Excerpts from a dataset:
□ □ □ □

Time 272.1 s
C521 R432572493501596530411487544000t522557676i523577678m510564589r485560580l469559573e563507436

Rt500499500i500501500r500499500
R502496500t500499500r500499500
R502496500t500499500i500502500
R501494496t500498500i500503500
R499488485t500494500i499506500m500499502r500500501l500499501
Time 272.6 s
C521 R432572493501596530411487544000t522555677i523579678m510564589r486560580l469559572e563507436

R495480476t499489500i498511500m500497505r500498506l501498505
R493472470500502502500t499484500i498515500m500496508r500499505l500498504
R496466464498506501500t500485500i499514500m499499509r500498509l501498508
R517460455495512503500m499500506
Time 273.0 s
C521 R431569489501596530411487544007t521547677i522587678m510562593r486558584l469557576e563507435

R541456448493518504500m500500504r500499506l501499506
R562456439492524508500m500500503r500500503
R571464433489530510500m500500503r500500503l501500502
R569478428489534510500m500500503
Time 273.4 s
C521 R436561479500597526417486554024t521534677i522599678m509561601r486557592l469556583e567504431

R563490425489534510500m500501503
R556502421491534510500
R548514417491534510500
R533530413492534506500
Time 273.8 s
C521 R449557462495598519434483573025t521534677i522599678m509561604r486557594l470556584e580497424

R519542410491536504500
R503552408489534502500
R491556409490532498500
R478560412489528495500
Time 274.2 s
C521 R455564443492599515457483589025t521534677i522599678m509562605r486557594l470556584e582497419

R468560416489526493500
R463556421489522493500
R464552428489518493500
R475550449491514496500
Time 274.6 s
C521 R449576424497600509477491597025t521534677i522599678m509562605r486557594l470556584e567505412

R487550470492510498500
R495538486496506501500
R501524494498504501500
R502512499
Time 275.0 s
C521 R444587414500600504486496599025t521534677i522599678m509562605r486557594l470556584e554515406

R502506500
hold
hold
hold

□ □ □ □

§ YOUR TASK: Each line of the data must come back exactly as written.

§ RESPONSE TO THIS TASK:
Time 272.1 s
C521 R432572493501596530411487544000t522557676i523577678m510564589r485560580l469559573e563507436

Rt500499500i500501500r500499500
R502496500t500499500r500499500
R502496500t500499500i500502500
R501494496t500498500i500503500
R499488485t500494500i499506500m500499502r500500501l500499501
Time 272.6 s
C521 R432572493501596530411487544000t522555677i523579678m510564589r486560580l469559572e563507436

R495480476t499489500i498511500m500497505r500498506l501498505
R493472470500502502500t499484500i498515500m500496508r500499505l500498504
R496466464498506501500t500485500i499514500m499499509r500498509l501498508
R517460455495512503500m499500506
Time 273.0 s
C521 R431569489501596530411487544007t521547677i522587678m510562593r486558584l469557576e563507435

R541456448493518504500m500500504r500499506l501499506
R562456439492524508500m500500503r500500503
R571464433489530510500m500500503r500500503l501500502
R569478428489534510500m500500503
Time 273.4 s
C521 R436561479500597526417486554024t521534677i522599678m509561601r486557592l469556583e567504431

R563490425489534510500m500501503
R556502421491534510500
R548514417491534510500
R533530413492534506500
Time 273.8 s
C521 R449557462495598519434483573025t521534677i522599678m509561604r486557594l470556584e580497424

R519542410491536504500
R503552408489534502500
R491556409490532498500
R478560412489528495500
Time 274.2 s
C521 R455564443492599515457483589025t521534677i522599678m509562605r486557594l470556584e582497419

R468560416489526493500
R463556421489522493500
R464552428489518493500
R475550449491514496500
Time 274.6 s
C521 R449576424497600509477491597025t521534677i522599678m509562605r486557594l470556584e567505412

R487550470492510498500
R495538486496506501500
R501524494498504501500
R502512499
Time 275.0 s
C521 R444587414500600504486496599025t521534677i522599678m509562605r486557594l470556584e554515406

R502506500
hold
hold
hold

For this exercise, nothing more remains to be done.